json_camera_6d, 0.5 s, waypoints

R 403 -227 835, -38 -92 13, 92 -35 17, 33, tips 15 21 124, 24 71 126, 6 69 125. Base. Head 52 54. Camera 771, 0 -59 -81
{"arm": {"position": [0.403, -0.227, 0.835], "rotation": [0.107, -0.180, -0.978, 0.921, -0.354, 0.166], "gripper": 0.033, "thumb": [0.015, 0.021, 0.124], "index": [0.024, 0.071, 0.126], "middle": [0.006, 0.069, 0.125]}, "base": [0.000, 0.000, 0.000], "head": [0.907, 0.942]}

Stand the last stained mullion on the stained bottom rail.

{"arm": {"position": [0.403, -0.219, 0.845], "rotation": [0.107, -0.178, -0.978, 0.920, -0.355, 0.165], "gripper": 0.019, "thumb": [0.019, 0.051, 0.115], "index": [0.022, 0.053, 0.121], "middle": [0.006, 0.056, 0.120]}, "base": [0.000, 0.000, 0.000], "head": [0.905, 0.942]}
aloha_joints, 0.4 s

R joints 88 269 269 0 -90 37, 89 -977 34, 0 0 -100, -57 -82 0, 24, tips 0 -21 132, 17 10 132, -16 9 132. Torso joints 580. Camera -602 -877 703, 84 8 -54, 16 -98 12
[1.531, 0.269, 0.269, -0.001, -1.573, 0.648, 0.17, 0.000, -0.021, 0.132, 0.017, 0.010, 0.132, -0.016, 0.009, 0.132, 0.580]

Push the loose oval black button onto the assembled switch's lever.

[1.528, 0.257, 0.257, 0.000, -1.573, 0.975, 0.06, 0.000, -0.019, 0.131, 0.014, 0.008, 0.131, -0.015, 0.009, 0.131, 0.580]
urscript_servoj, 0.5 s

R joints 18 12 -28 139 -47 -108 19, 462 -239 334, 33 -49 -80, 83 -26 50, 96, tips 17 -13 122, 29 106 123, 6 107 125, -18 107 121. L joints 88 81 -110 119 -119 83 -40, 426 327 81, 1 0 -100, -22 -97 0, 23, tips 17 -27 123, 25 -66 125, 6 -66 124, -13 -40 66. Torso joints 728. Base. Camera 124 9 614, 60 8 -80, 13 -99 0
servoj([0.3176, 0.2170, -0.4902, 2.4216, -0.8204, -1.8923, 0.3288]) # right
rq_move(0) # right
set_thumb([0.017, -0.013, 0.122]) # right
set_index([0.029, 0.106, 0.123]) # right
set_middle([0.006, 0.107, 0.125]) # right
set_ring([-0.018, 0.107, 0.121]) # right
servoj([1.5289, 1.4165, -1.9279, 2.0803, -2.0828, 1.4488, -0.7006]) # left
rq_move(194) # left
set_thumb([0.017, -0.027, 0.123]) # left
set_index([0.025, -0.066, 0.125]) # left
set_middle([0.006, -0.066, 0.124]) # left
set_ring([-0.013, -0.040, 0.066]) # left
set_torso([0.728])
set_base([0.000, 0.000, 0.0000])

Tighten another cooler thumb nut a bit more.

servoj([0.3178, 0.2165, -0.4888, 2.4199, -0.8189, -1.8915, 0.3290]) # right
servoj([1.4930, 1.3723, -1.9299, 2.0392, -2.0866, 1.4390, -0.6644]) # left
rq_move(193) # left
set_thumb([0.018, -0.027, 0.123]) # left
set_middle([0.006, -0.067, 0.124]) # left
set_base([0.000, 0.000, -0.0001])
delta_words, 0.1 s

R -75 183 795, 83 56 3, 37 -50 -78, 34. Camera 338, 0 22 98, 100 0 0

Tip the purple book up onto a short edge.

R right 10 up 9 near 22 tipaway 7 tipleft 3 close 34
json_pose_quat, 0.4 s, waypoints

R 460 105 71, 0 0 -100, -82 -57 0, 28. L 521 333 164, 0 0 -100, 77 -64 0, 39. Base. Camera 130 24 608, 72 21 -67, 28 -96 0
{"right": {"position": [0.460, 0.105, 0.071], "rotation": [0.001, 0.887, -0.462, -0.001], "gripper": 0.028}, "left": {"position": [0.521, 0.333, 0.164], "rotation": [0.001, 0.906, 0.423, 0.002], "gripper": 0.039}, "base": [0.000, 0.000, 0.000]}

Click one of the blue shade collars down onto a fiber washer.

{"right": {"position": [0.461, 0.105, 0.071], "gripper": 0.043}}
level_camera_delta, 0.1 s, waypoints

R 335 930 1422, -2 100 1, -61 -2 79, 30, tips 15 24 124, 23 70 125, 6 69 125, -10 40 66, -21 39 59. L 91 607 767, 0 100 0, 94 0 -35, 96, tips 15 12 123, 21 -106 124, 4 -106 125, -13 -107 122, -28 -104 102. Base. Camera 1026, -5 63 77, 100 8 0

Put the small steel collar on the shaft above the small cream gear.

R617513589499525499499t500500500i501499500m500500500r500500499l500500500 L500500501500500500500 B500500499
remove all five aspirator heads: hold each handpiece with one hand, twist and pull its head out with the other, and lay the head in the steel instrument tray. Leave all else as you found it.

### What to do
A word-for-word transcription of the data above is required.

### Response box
json_camera_6d, 0.5 s, waypoints

R 403 -227 835, -38 -92 13, 92 -35 17, 33, tips 15 21 124, 24 71 126, 6 69 125. Base. Head 52 54. Camera 771, 0 -59 -81
{"arm": {"position": [0.403, -0.227, 0.835], "rotation": [0.107, -0.180, -0.978, 0.921, -0.354, 0.166], "gripper": 0.033, "thumb": [0.015, 0.021, 0.124], "index": [0.024, 0.071, 0.126], "middle": [0.006, 0.069, 0.125]}, "base": [0.000, 0.000, 0.000], "head": [0.907, 0.942]}

Stand the last stained mullion on the stained bottom rail.

{"arm": {"position": [0.403, -0.219, 0.845], "rotation": [0.107, -0.178, -0.978, 0.920, -0.355, 0.165], "gripper": 0.019, "thumb": [0.019, 0.051, 0.115], "index": [0.022, 0.053, 0.121], "middle": [0.006, 0.056, 0.120]}, "base": [0.000, 0.000, 0.000], "head": [0.905, 0.942]}
aloha_joints, 0.4 s

R joints 88 269 269 0 -90 37, 89 -977 34, 0 0 -100, -57 -82 0, 24, tips 0 -21 132, 17 10 132, -16 9 132. Torso joints 580. Camera -602 -877 703, 84 8 -54, 16 -98 12
[1.531, 0.269, 0.269, -0.001, -1.573, 0.648, 0.17, 0.000, -0.021, 0.132, 0.017, 0.010, 0.132, -0.016, 0.009, 0.132, 0.580]

Push the loose oval black button onto the assembled switch's lever.

[1.528, 0.257, 0.257, 0.000, -1.573, 0.975, 0.06, 0.000, -0.019, 0.131, 0.014, 0.008, 0.131, -0.015, 0.009, 0.131, 0.580]
urscript_servoj, 0.5 s

R joints 18 12 -28 139 -47 -108 19, 462 -239 334, 33 -49 -80, 83 -26 50, 96, tips 17 -13 122, 29 106 123, 6 107 125, -18 107 121. L joints 88 81 -110 119 -119 83 -40, 426 327 81, 1 0 -100, -22 -97 0, 23, tips 17 -27 123, 25 -66 125, 6 -66 124, -13 -40 66. Torso joints 728. Base. Camera 124 9 614, 60 8 -80, 13 -99 0
servoj([0.3176, 0.2170, -0.4902, 2.4216, -0.8204, -1.8923, 0.3288]) # right
rq_move(0) # right
set_thumb([0.017, -0.013, 0.122]) # right
set_index([0.029, 0.106, 0.123]) # right
set_middle([0.006, 0.107, 0.125]) # right
set_ring([-0.018, 0.107, 0.121]) # right
servoj([1.5289, 1.4165, -1.9279, 2.0803, -2.0828, 1.4488, -0.7006]) # left
rq_move(194) # left
set_thumb([0.017, -0.027, 0.123]) # left
set_index([0.025, -0.066, 0.125]) # left
set_middle([0.006, -0.066, 0.124]) # left
set_ring([-0.013, -0.040, 0.066]) # left
set_torso([0.728])
set_base([0.000, 0.000, 0.0000])

Tighten another cooler thumb nut a bit more.

servoj([0.3178, 0.2165, -0.4888, 2.4199, -0.8189, -1.8915, 0.3290]) # right
servoj([1.4930, 1.3723, -1.9299, 2.0392, -2.0866, 1.4390, -0.6644]) # left
rq_move(193) # left
set_thumb([0.018, -0.027, 0.123]) # left
set_middle([0.006, -0.067, 0.124]) # left
set_base([0.000, 0.000, -0.0001])
delta_words, 0.1 s

R -75 183 795, 83 56 3, 37 -50 -78, 34. Camera 338, 0 22 98, 100 0 0

Tip the purple book up onto a short edge.

R right 10 up 9 near 22 tipaway 7 tipleft 3 close 34
json_pose_quat, 0.4 s, waypoints

R 460 105 71, 0 0 -100, -82 -57 0, 28. L 521 333 164, 0 0 -100, 77 -64 0, 39. Base. Camera 130 24 608, 72 21 -67, 28 -96 0
{"right": {"position": [0.460, 0.105, 0.071], "rotation": [0.001, 0.887, -0.462, -0.001], "gripper": 0.028}, "left": {"position": [0.521, 0.333, 0.164], "rotation": [0.001, 0.906, 0.423, 0.002], "gripper": 0.039}, "base": [0.000, 0.000, 0.000]}

Click one of the blue shade collars down onto a fiber washer.

{"right": {"position": [0.461, 0.105, 0.071], "gripper": 0.043}}
level_camera_delta, 0.1 s, waypoints

R 335 930 1422, -2 100 1, -61 -2 79, 30, tips 15 24 124, 23 70 125, 6 69 125, -10 40 66, -21 39 59. L 91 607 767, 0 100 0, 94 0 -35, 96, tips 15 12 123, 21 -106 124, 4 -106 125, -13 -107 122, -28 -104 102. Base. Camera 1026, -5 63 77, 100 8 0

Put the small steel collar on the shaft above the small cream gear.

R617513589499525499499t500500500i501499500m500500500r500500499l500500500 L500500501500500500500 B500500499
remove all five aspirator heads: hold each handpiece with one hand, twist and pull its head out with the other, and lay the head in the steel instrument tray. Leave all else as you found it.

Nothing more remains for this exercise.